尾玉なみえは純情パインが打ち切られた後、「少年エスパーねじめ」というギャグ漫画を同じくジャンプで連載した。しかし、この漫画も基本的には純情パイン系だったため大した人気も出ず、再び打ち切りとなった。それ以降、ジャンプで尾玉なみえの作品が連載されることはなくなった。

冒頭に書いたように、今でもふとした折に純情パインを思い出す。つい最近も思い出した。その際、せっかくなので、なんとなしに純情パインで検索してみると…、なんと4月8日にコンビニコミックスで「純情パイン×少年エスパーねじめ」が発売されるとのこと!!なんてグッドタイミングなんだ。

コンビニコミックスとは、文字通りコンビニだけで購入できる廉価版コミックスだ。ボンボンやコロコロのような形状の雑誌といえば分かりやすいだろうか。尾玉なみえがジャンプに残した全作品を1冊に収録した「純情パイン×少年エスパーねじめ」が700円で発売。いまや、純情パインも少年エスパーねじめも廃刊し、ブックオフにも置いていない。アマゾンではプレミアが付き1200円程度に値上がりしている。これは買わなければ。

で、今日(というか、ついさっき)、「純情パイン×少年エスパーねじめ」を求めコンビにを4軒周ってきたのだがどこにも置いてなかった。売り切れたから置いてないのか、そもそも入荷しなかったのか、どちらなのだろうか。残念ながら後者の可能性のほうが高いだろうな。どうしてもこの機会に手に入れたいのだが…。

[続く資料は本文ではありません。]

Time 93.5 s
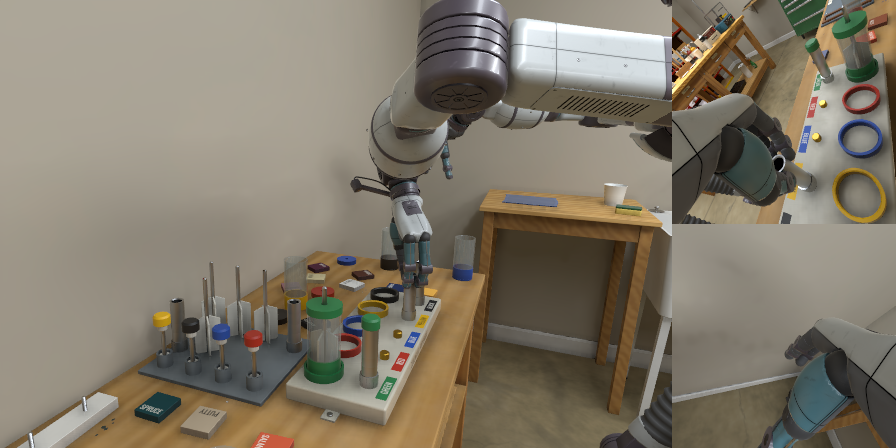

4件目のコンビニで諦め、なんとなく「ジャンプスクエア」を立ち読みしてみると、鳥山明と桂正和のコラボレーション漫画が掲載されていた。「これは読まなければ」と思ったのだが、原作:鳥山明、漫画:桂正和に萎える。逆じゃないと意味が無いよ。「さちえちゃんグー!!」は鳥山明っぽい漫画だったけど、特別な印象は残らなかった。それよりも鳥山明と桂正和の対談の方が数倍面白かった。

「人間味を出したくない」「感動話にしたくない」「同情されるような設定は排除したい」など、いわゆるお涙頂戴的なのは大嫌いと鳥山明は言い、すぐに同情される方向に走ろうとする桂正和を批判するさまは読む価値アリ。桂正和といえば冨樫に対して「漫画家の風上にも置けない奴だ!」と批判したらしいが、今回の対談を読む限り、鳥山明もどちらかといえば冨樫寄りな気がした。安易な感動話が嫌いな所や「漫画は描けないけどネームだったらいくらでも描ける」というようなファンに対する肩透かしな発言やらも含めて。